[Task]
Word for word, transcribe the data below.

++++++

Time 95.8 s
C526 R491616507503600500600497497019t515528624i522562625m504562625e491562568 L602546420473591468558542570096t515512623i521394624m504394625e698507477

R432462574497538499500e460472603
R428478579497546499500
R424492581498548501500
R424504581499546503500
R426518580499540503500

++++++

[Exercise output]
Time 95.8 s
C526 R491616507503600500600497497019t515528624i522562625m504562625e491562568 L602546420473591468558542570096t515512623i521394624m504394625e698507477

R432462574497538499500e460472603
R428478579497546499500
R424492581498548501500
R424504581499546503500
R426518580499540503500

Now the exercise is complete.